No: C(2-1,0) = 1 <> 2 = C(2-0,1)
I still can't simplify the sum of all these chaps though. A thought:
does Mr Putnam mean us to use *arithmetic* (byeuch!) to get the answer for
n=10?
The only other approach which I can think of is an inductive one,
based on classifying any admissible pair by the cardinality of the two sets
as above, and at the same time by the min of each set.
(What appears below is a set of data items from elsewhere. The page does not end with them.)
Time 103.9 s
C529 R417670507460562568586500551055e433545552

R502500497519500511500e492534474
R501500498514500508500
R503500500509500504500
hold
Then induce over n.
Regards,
Andrew.
|
1345.14 | A-6 half way | IOSG::CARLIN | Dick Carlin IOSG, Reading, England | Mon Feb 11 1991 13:38 | 24 |
| >The answer to A-6 is then
>
> 2 2
> Sum C(n-b,a) , or Sum C(c,a)
> a+b < n 0 <= a < c <= n
> 0 <= a,b
>
>How does this simplify?
Rewriting this as
2
Sum ( Sum C(c,a) )
c = 1 to n a = 0 to c-1
that inner sum reduces to C(2*c,c)-1.
Having patted myself on the back for finding this I then discovered that this
was a result known to the Chinese in the early 1300's. I'm always the last to
know.
The outer sum looks as if it ought to simplify, but it's beyond me.
Dick
|
1345.15 | Problem A-6, according to an interactive VAX LISP session | GUESS::DERAMO | Dan D'Eramo | Mon Feb 11 1991 17:12 | 9 |
| >> Problem A-6
>> If X is a finite set, let |X| denote the number of elements in X. Call
>> an ordered pair (S,T) of subsets of {1,2,...,n} admissible if s > |T|
>> for each s \in S, and t > |S| for each t \in T. How many admissible
>> ordered pairs of subsets of {1,2,...,10} are there? Prove your answer.
17711.
Dan
|
1345.16 | the empirical formula for A-6 | GUESS::DERAMO | Dan D'Eramo | Mon Feb 11 1991 17:30 | 18 |
| n # admissible pairs
- ------------------
1 3
2 8
3 21
4 55
5 144
6 377
7 987
8 2584
9 6765
10 17711
If you define the n-th Fibonacci number so that Fibo(0) = 0
Fibo(1) = 1, then the number of admissible pairs of
subsets of {1,...,n} is Fibo(2n+2).
Dan
|
1345.17 | coup de grace for A-6 | HERON::BUCHANAN | Holdfast is the only dog, my duck. | Sat Feb 16 1991 11:28 | 63 |
| Congrats to Dan for the key insight that the pattern is alternate
Fibonacci. After that, the problem just solves itself...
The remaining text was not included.